1.- Un deportista: JOSÉ GARCÍA CASTRO,
PEPILLO
Algunos años mayor que nosotros, pocos, y con el que tuvimos la suerte de compartir juegos en la niñez, vecino del mismo barrio, el Obrero, en cuya calle central vivía con toda su familia, en la planta alta de una bonita casa, con retazos modernitas. Pertenecía la suya a una clase media acomodada; su padre era el que prácticamente llevaba a su cargo la farmacia de la entrada de la calle General Mola, la del Sol; aunque no era el farmacéutico titular. Tenía una hermana mayor con la que tuve poca relación y un hermano más pequeño, Francisco, compañero y amigo para todo, al que siempre conocimos como Pacoli; su madre, una bella y agradable mujer, siempre tuvo una sonrisa y un trato cordial para los amigos de sus hijos. Completaba la familia una señora de edad que debía de ser su abuela, a la que veíamos siempre sumida en su luto y sentada en una butaca que se balanceaba, en una de aquellas mecedoras de antaño, cuando íbamos a su casa.
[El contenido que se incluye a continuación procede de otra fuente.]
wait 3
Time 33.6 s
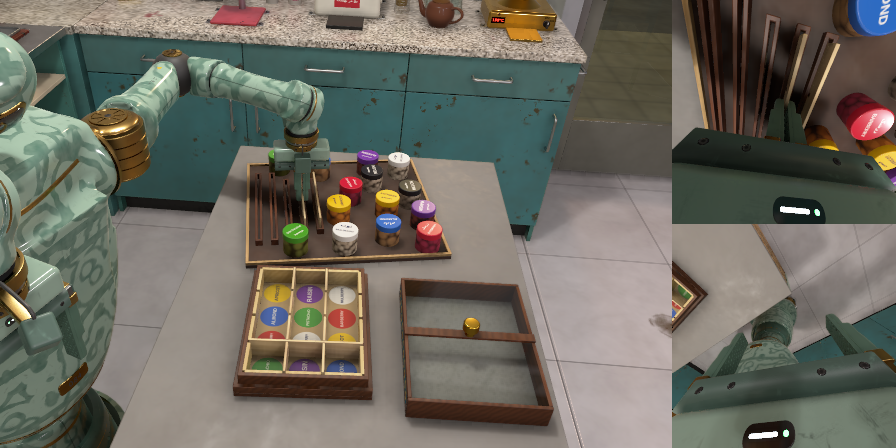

Vivían bien en aquel hogar, casi nada les faltaba a
sus moradores; aunque no se veía lujo ni practicaban el derroche. En este
ambiente fácil, por aquellos años de postguerra y sencillamente porque él era
así y no de otra manera, a mi tocayo no le atraían los estudios. Como muchos de
nosotros, estudiaría en
A trancas y barrancas fue sacando los cursos de bachiller, que por entonces eran siete y que terminaba con el examen llamado de Estado, especie de revalida, con algunas asignaturas suspensas en junio y que en septiembre conseguía aprobar con más suerte que empeño y porque en la proximidad del otoño se bajaba el listón de las exigencias. Hasta que el severísimo director del centro por entonces, don José Boluda, catedrático de Geografía e Historia, cansado de sus rabonas, de su escaso interés por los estudios en contraposición al que demostraba por el regateo y el meter el balón entre los palos de una portería de fútbol, sin pretenderlo le dio el definitivo pasaporte para que se incorporara a este deporte y se olvidara para siempre del sacrificio de tener que pasear los libros como obligación cotidiana.
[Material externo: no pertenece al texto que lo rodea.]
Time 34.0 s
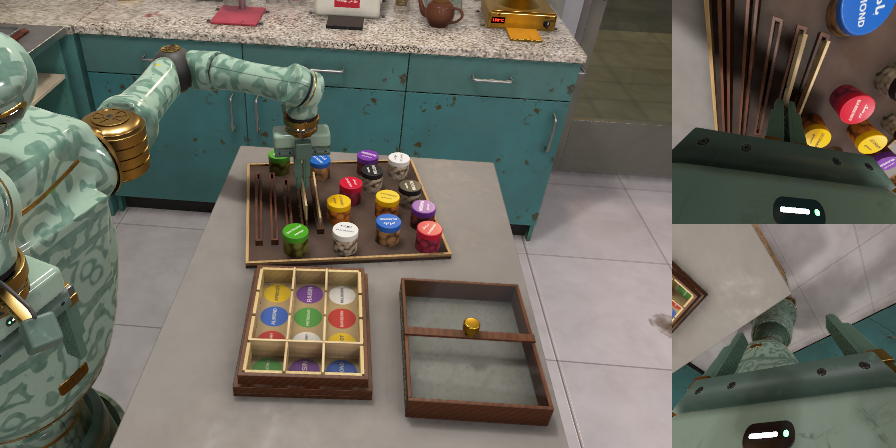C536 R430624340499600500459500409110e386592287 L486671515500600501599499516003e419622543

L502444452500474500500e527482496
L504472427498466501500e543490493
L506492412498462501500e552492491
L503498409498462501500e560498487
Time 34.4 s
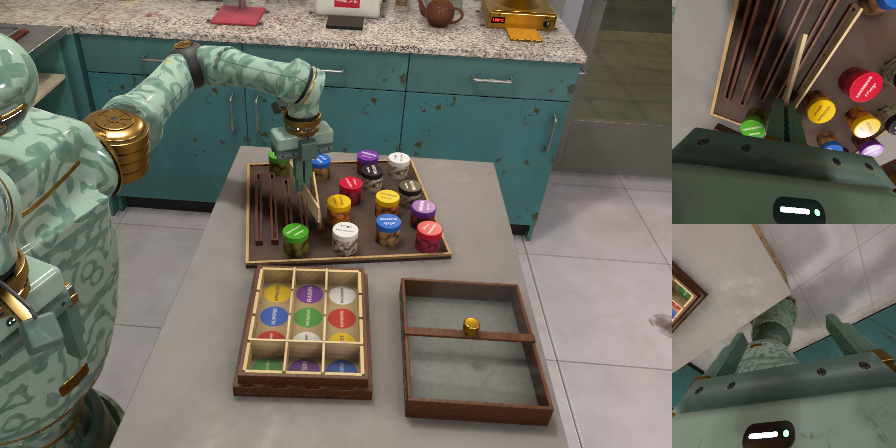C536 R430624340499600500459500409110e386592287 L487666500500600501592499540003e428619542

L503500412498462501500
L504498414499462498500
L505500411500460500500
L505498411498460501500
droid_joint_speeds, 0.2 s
Pepillo había nacido para ser futbolista, como el que nace para cantar, para plasmar la realidad con el color en un lienzo o para ser equilibrista sin tener antecedentes circenses. Lo llevaba en la sangre, en sus delgadas piernas y en su cabeza. De verdad que ya de pequeño era delgado, espigadote y algo canijo, y siempre siguió así. De rostro agradable, rubio, de los que usaba brillantina y después mucho fijador, la gomina de ahora, para sujetarse el tupé, con rostro de niño algo travieso durante toda su vida, aparentando siempre menos edad de la que realmente tenía; aunque cuando asumió su responsabilidad de dedicarse en serio a aquello del balompié era verdaderamente un crío.
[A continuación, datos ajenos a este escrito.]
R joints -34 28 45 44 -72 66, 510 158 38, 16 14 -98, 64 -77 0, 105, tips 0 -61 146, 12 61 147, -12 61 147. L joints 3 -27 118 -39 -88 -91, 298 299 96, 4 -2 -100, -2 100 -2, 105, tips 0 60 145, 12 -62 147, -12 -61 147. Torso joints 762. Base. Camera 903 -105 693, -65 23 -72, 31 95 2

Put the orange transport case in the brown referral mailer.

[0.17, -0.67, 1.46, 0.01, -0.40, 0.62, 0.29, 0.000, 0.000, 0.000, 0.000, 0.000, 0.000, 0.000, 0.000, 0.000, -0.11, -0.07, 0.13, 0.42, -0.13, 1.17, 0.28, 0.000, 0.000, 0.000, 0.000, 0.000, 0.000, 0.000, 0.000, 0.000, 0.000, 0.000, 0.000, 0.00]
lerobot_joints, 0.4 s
No sé el porqué de que casi siempre me eligiera como compañero suyo para los partidillos que jugábamos en la plazoleta que existía entre los bloques de la calle Teniente Coronel Seguí y cuando aún no había iniciado su aventura futbolera. Él no necesitaba a muchos para enfrentarse a otro grupo de chavales; con un portero, siendo yo el afortunado elegido para esta tarea, y otro jugador de campo, se enfrentaba a media docena de contrincantes sin ningún temor, terminando por aburrirlos con su regate fácil, que lo era tan extraordinario, que daba la impresión de tener la pelota como pegada a sus pies con una gomita, siendo casi imposible arrebatársela..
Mientras, yo gozaba doblemente, porque me metían menos goles que los que él marcaba cuando decidía dejar de regatear y se iba para la portería contraria sin ser visto y como quería, para introducir la pelota entre las dos piedras, y por ser privilegiado observador de sus auténticas diabluras futbolísticas, pues nadie mareaba mejor a sus contrarios que él.